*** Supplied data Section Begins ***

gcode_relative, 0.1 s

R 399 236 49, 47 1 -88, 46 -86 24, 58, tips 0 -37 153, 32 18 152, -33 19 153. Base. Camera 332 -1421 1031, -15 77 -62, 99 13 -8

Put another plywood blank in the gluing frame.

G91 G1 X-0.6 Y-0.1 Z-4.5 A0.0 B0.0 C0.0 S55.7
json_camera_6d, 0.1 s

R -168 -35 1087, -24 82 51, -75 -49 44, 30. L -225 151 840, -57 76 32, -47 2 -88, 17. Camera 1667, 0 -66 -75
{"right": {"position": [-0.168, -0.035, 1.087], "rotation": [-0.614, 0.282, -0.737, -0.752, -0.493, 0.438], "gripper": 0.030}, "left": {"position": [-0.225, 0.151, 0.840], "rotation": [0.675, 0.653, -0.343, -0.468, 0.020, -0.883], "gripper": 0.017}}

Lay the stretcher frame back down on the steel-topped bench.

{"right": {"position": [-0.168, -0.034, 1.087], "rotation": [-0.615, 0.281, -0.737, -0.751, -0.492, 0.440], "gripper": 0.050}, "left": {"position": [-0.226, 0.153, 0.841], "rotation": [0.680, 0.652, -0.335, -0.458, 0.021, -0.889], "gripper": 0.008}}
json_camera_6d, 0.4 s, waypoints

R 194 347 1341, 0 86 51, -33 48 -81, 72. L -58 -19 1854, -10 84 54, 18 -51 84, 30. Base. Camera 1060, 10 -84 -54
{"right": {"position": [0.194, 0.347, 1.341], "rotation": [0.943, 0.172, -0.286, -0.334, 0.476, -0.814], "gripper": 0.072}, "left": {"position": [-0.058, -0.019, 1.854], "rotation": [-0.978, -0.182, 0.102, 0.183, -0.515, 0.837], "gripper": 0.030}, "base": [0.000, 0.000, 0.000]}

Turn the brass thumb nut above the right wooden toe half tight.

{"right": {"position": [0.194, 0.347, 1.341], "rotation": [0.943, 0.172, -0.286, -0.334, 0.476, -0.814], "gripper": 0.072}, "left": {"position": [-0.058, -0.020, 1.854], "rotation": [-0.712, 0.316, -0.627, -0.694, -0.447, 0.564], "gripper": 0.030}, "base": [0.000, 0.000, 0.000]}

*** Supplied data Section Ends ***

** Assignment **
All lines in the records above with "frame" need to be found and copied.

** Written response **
Put another plywood blank in the gluing frame.
Lay the stretcher frame back down on the steel-topped bench.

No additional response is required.